Fig. 1A is a cutaway side view of the heat exchange unit of Fig. 1 taken along lines A-A.

Fig. 2 illustrates a schematic top view of an alternative embodiment of a heat exchange unit having rippled channel walls according to the present invention.

Fig. 2A is a cutaway side view of the heat exchange unit of Fig. 2 taken along lines A-A.

Fig. 3 is a schematic top view of an exemplary air ventilation system according to the principles of the present invention.

Fig. 4 is a top perspective view of an exemplary air ventilation system according to the present invention.

Fig. 4A is a top view of the air ventilation system of Fig. 4.

Fig. 5 is a bottom perspective view of a heat exchange unit of the air ventilation system of Fig. 4. Fig. 6 is an exploded perspective view of a particularly preferable embodiment of a heat exchange unit according to the present invention.

Fig. 7 is a side view of the heat exchange unit of Fig. 6.

Fig. 8 is a schematic view of corrugated metal sheets included in the heat exchange unit of Fig. 6. Fig. 9 is a schematic view of an alternative configuration of metal sheets which may be used in the heat exchange unit of Fig. 6.

DETAILED DESCRIPTION OF THE SPECIFIC EMBODIMENTS The invention provides systems and methods for heating or cooling fresh air entering a building with stale air that is exhausted from the building. In this way, the interior of the building is provided with needed ventilation while at the same time conserving energy by heating or cooling the incoming fresh air with the exhausted stale air.

The stale air exhausted from the building will preferably have a temperature that is substantially equivalent to the average room temperature of air within the building. Usually, the exhausted stale air will have a temperature in the range from about 55°F to 80°F, depending on a wide variety of factors, including the location of the stale air within the building, the time of day, the time of year, the use of the building, and the like. The invention provides for the heating or cooling of the incoming fresh air so that the temperature of the incoming fresh air is the same or closely approaches the temperature of the exhausted stale air by the time the incoming fresh air reaches the interior of the building.

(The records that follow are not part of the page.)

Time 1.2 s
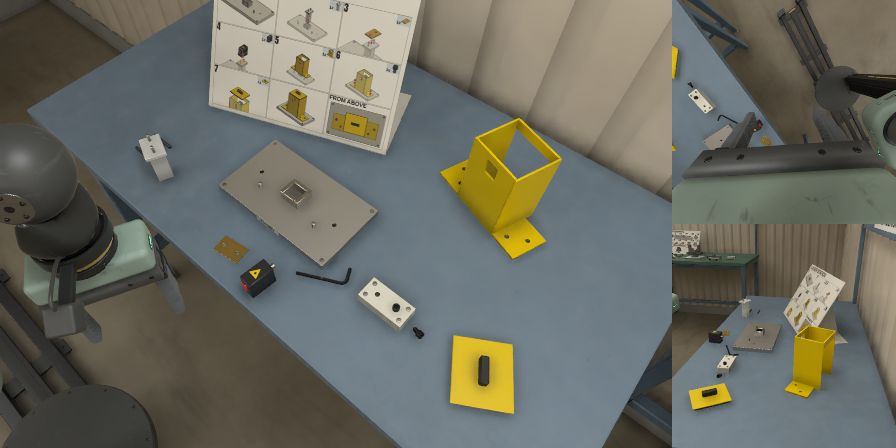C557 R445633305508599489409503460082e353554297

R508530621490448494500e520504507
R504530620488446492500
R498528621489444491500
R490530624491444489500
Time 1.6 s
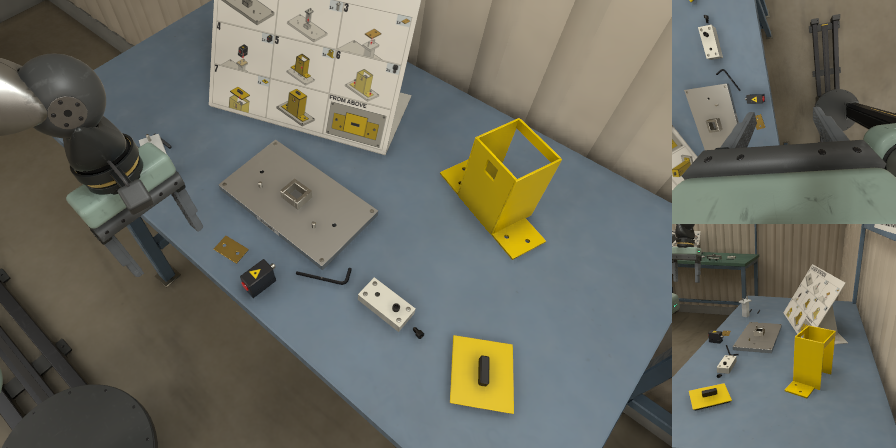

The invention allows for such heating or cooling even when the temperature of the incoming fresh air varies greatly from the room temperature of the stale air. For example, the invention can be employed to effectively heat or cool the incoming fresh air to a temperature at or close to the temperature of the exhausted stale air even when the temperature difference between the incoming fresh air and the exhausted stale air is initially 50°F or greater. The systems and methods of the invention are extremely efficient so that such heating or cooling of the incoming fresh air can be

accomplished with little energy consumption, usually only requiring energy sufficient to rotate a conventional circulation or ventilation fan.

The invention provides for the heating or cooling of the incoming fresh air by passing the incoming fresh air and the exhausted stale air through adjacent channels and allowing heat to transfer between the walls of the channels. The channel walls are constructed of a thermally conductive material so that heat can efficiently be transferred between the fresh air and the stale air. Preferable thermally conductive materials include aluminum, copper, and the like, with aluminum being the most preferable because of its low cost and ease in forming into desired shapes.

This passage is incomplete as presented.